Thon veio de uma verdadeira família do futebol, como ele mesmo disse uma vez: “Meu avô Fritz Duda morava a 800 metros do estádio Fürstenberg. Ele me treinou desde muito jovem e depois me trouxe para o clube quando eu tinha sete anos. Naquela época, o nome Thon já era um nome familiar: meu pai se tornou o campeão alemão amador em Emscherst7-Emscherst7.” O próprio Thone certa vez explicou que ele, que teve dias de teste bem-sucedidos com o Royal Blues desde muito jovem, mudou-se para o S04 com apenas 14 anos, dizendo que o Schalke “teve que jogar nas cinzas pretas” na época. E anos mais tarde o homem descrito pelo jornal italiano “Tuttosport” como “o Maradona do futebol alemão” não achou aquilo realmente atraente.

Mas uma vez com a camisa do Schalke e no gramado do Parkstadion, as coisas se encaixaram para o jovem. Tão bom, de facto, que na época de 1986/87 todos no Schalke gritavam “thon, thon, thon” e o presidente Gunter Siebert e o treinador Rolf Russmann deram um passo em frente quando disseram colectivamente: “Se Olaf deixar o Schalke, vamos demolir o estádio imediatamente.” Os torcedores do Royal Blue ficaram tristes quando Thon finalmente se mudou para seu namorado de infância, o FC Bayern Munich, na temporada 1988/89.

Vitória na Taça UEFA gera “vitória mais valiosa”

Desde então, ele espera um retorno ao Schalke de Thun – afinal, o natural de Gelsenkirchen representa esperança de um futuro melhor. Uma cena estranha ocorreu três anos depois, quando o locutor do estádio do Schalke anunciou uma entrada muito especial para 70 mil torcedores. Rapidamente se espalharam rumores de que só poderia ser Olaf Thon.

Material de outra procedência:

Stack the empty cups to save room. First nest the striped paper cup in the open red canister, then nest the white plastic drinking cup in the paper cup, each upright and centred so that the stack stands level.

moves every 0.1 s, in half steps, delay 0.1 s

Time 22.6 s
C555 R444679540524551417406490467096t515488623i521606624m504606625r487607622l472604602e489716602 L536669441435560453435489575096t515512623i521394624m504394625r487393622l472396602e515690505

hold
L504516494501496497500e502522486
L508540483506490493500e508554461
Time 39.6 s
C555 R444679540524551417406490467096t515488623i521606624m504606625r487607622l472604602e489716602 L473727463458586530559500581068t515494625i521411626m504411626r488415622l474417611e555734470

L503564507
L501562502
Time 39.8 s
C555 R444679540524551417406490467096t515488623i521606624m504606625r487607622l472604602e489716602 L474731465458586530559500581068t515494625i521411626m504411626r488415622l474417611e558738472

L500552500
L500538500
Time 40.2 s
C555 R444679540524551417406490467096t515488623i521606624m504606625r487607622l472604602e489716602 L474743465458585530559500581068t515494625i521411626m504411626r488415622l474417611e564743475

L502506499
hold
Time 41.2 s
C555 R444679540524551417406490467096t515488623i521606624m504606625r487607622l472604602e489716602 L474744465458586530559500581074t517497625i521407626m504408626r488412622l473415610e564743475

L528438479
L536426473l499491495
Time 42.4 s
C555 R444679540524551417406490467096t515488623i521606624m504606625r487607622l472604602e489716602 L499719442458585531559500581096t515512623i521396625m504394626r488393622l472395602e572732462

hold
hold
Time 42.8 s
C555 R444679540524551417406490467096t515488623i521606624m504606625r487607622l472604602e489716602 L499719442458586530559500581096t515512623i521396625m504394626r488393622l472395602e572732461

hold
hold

No entanto, quando os campeões mundiais de 1990 foram substituídos apenas pelo novo mascote, a toupeira “Noiva”, Charlie Neumann, nativo do Schalke, foi levado ao Parkstadion, houve uma grande decepção. Não é à toa que “Erwin”, o mascote atual, logo substituiu “Noiva”.

O lendário trompetista do Schalke, Mario Fioretti (que originou o não menos lendário boom de batalha “Attack!”) revelou certa vez quanta esperança o Schalke realmente tinha com Olaf Thon. Ele disse à equipe de filmagem com olhos brilhantes: “Se tivermos uma maratona, estaremos disputando o campeonato em cinco anos. Nessa altura, terei que marchar triunfante pelo ‘Ada”.

Finalmente chegou a hora da temporada 1994/95. Depois de não ter realmente tido uma chance no Bayern, Olaf Thon, que muitos ainda chamam de “O Professor” por causa de seus comentários finos e muitas vezes maliciosos (“Você não pode falar sobre o jogo tão mal quanto ele realmente era”), retornou ao Schalke e ajudou os Royal Blues a conquistar o título novamente nos anos seguintes.

E então Thoen olhou para trás: “Tive sucesso com o Bayern e também com a selecção nacional. Mas a vitória na Taça UEFA em 1997 foi provavelmente a vitória mais valiosa da minha carreira. Porque foi conquistada por uma equipa que eu próprio ajudei a construir”.

A maior conquista de sua carreira, o título de campeão com o FC Schalke 04, fez com que ele fosse demitido como o “Mestre de Copas” em 2001, mas Olaf Thon ainda é um jogador genuíno do Schalke e um herói popular em Bergerfeld. Hoje, o vencedor do Campeonato do Mundo de 1990 e vencedor da Taça UEFA de 1997 celebra o seu 60º aniversário. Tudo de bom e boa sorte, querido Olaf Thon!